Why would he be successful at Purdue?

He’s experienced, he’s an offense-first guy, and even if he’s not been directly responsible for the development of underrated recruits into genuine college football superstars (usually showing up midway through their career), he’s crossed paths with enough of them to believe it’s not an accident.

Why could he flop at Purdue?

Georgia does not play the same sport at Purdue.

Lessons learned from the SEC’s latest college football juggernaut and emerging dynasty have almost no applicability to a program like Purdue, where every small advantage has to be milked into a long-term foundation.

To be fair, he did this very well at Southern Miss. But it was only three years, it was in the CUSA, and it was before the transfer portal. While his career started in the Midwest, he hasn’t been at a college here in decades, and his name or demeanor does not seem to ring as particularly charismatic among the kids he’ll try to recruit.

Would he come to Purdue?

He makes $2 million as Georgia’s OC.

Two. Million. American. Dollars.

Georgia. Is not playing the same sport. As Purdue.

Though some rumors have hit the typical mills linking Monken to Purdue, it makes absolutely no sense for either party - unless Monken wants that sweet sweet Big Ten buyout money.
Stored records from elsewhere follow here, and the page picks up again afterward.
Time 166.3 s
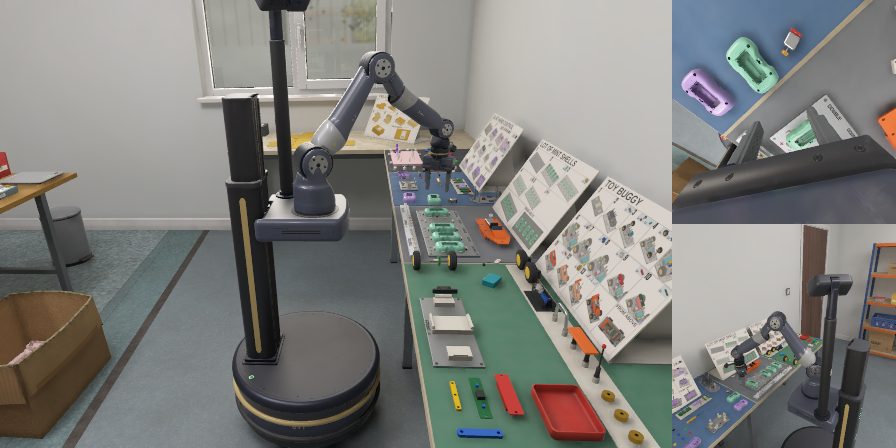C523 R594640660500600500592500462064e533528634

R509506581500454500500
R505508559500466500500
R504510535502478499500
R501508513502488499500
There’s no way Monken would ever be able to land a job better than Purdue - so why are we considering him? Why do we think his experiences - fortunate crossings with a very limited number of college football stars, and the last few years at one of the richest machines in the sport’s history - have any applicability at Purdue?

This would be the worst way that Purdue could use its newfound Big Ten / Power 2 money. The way to continue the success of Jeff Brohm isn’t to pretend we can mimic Georgia’s machine by hiring it’s offensive coordinator for the last two years, with no active connection to the area. (Kirby, by the way, has been building the Georgia Death Star for the past seven seasons.)

Do not fall for the brand name. Remember that the goal should be to find the best coach with the best track record that can be applied to Purdue’s place in college football, it’s current resources, and it’s stylistic history of success. Monken is not it.